Writers and writing coaches can argue passionately about whether story springs from plot or characters. The divide has become particularly pronounced since the appearance of “literary” fiction, a genre which implies it might be okay to write a novel where a gorgeous voice and memorable characters compensate for lots of stasis. 

On the opposite end of the spectrum, some novels offer escalating danger, but it befalls characters whom readers can’t relate to and don’t care about. 

Isn’t it the mesh of character and plot that propels story? After all, adversity is the best way to meet characters—to test their mettle. 

As K.M. Weiland puts it in “Plot vs. Character: Which Is More Important?”:

Fiction is about balance—in so many ways—and certainly nowhere more so than in the matter of plot vs. character.

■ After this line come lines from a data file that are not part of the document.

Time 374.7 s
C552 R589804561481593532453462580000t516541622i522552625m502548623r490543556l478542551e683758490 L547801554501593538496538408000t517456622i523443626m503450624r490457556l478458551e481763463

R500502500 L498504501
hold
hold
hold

Good writing should not be about pitting plot against character, but rather about finding the harmony between them. 

The indivisible integration of plot + character has always built narrative. And isn’t that still, despite numerous experiments, what the novel is for? After all,

In our modern age, there are writers who have heaped scorn on the very idea of the primacy of story. I'd rather warm my hands on a sunlit ice floe than try to coax fire from the books they carve from glaciers. ― Pat Conroy, My Reading Life

Tip: Story comes from what happens to characters readers are invested in.

You probably agree. But what if, like many novelists, you’re either fantastic at tension-rich events or fantastic at characters sufficiently full-fleshed to cast shadows. Perhaps you worry that you'’ll never be equally skilled at both. 

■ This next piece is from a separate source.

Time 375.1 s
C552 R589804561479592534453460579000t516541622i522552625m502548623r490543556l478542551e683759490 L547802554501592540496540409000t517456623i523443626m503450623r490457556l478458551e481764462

The remedy? Quit viewing character and plot as separate entities. Happily, this works whether you’re starting a first draft, halfway through it, or at any point in the revision process. 

Perhaps the best way to visualize characters in context is some version of a Scene Goal Outline. So what’s a Scene Goal, anyway? An “Intense, explicit character desire that impels choice and action” (Laurel Yourke, Beyond the First Draft).

For each scene, distill the goal down into as few words as possible. How else can you assess whether you’re revealing characters and propelling the story forward causally rather than causally?

Watch your verbs. Contrast “was worried about the next hour” versus “terrified about the phone ringing.” The latter verb reflects character emotion and thus causes action. Since scenes are about tension, a Scene Goal always involves forcing characters to act rather than think or react.

How many Scene Goals do you need? Ideally, one for each scene. Keep those goals super-short and harness verbs to reveal character feelings, since that’s what connects readers to story.


Use the Scene Goal Outline to make the plot and dramatic personae intertwine inseparably. Because, as Heraclitus put it, “Character is fate.”